One more quick example… let’s say it is reversed and we have plenty of diagnosis and every day there is 2, 3, 4, 5 even 10 times as much dentistry as we need to be able to reach our daily goal and build a valuable schedule in the future.  Then the problem must be case acceptance.  So, we find out that when the treatment is presented it is still done with a tooth or quadrant at a time and insurance is always mentioned first.

In other words, we destroyed the vision in the back and broken down the comprehensive treatment planning.  We are back to where we started and nothing else matters.

Don’t read too far into it, of course there is different approach for different doctors and practices.  My bigger point is: there is always a reason why the result is what it is.

Think of a math problem.  The answer on the right side of the equation is there because of what is on the left side.  This is the same in life, in business, in dentistry.

This is what you should have taken away from the last several weeks and this is why your commitment to consistency is so important.  You know what to do – it’s about doing it over and over again with your own practice success system.

Which is a very long way to get to the point of today’s Report… the next step in your consistency puzzle is CONSISTENT Management and Leadership of yourself, your team, your patients, and your practice as a business.

Yes, I’m talking about things as simple as sticking to your routine on productive Huddles, on closing out your day, knowing everything that happened, ensuring every patient is accounted for.

I’m talking about dedicated time for training, reviewing goals, and assessing progress as a team and also as individuals.

All of these things matter.  Your success system for keeping everyone, including you, focused and accountable for everything we have been talking about.  If you want to increase consistency you have to have a method, structure, and approach to do so.

And don’t think that if you have a small team you are out of the woods on this.  There are as many inconsistencies in a few people as there are in many people because everything still has to be done.  Of course, you multiply complexity when you multiply people (whether team, doctors, or patients).

However, Management and Leadership goes far deeper than just these “meetings” and it goes into the culture, the morale, the attitude, the personal development philosophy… whether you read books or do anything other than just show up, see the patients in the schedule, punch the clock, collect a paycheck and ‘do the dentistry.’

If your practice is set-up in such a way that all that is done is ‘see the patients’ and ‘do the dentistry’ then you are missing the boat on what really matters and what drives results the most.

I like to call it: practicing on purpose.  That means every day with every patient your main and primary objective through relationships is to accomplish something, to help your patients on their pathway to health, and fulfilling the purpose and mission of your practice.

Deliver on that and you’ll have more dentistry to do than you have time to do it.

Management of this business is not just about bookkeeping and bills.  The management that matters is that which improves performance, that cultivates potential, that stays focused on the principles, and that lead to the consistency that will give you the results you want.  And you know what, it is not ever going to be completely easy or without stress if you are trying to do anything worthwhile.

Nearly every task (other than diagnosing and dentistry), can be delegated to others within your business – what can’t be delegated is the development of the business and that means the people.

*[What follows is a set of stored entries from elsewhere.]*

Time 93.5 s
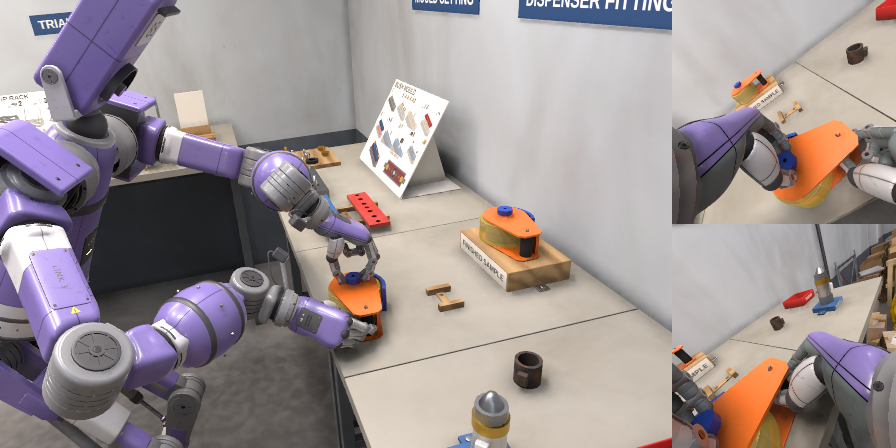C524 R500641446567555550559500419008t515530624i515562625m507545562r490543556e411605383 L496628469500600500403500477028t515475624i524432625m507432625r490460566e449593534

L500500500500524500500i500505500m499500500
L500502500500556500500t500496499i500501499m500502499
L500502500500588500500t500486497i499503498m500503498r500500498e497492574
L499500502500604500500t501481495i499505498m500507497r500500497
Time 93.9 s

For today, I’m asking you to self-reflect on the management and leadership consistency in your practice.  Where are you sufficiently developing your team and where do you need to spend more time?  You can’t afford to be negligent on these high level responsibilities that make everything else possible.

As they say, it starts at the top.  Would you want any other person having more influence and control on your life, outcomes, practice, principles, and clinical philosophy – than you.

Of course not.  Therefore, the more consistent you are (especially with the leadership of your team and management structure of your business), the more you will drive results and ensure consistency on everything else.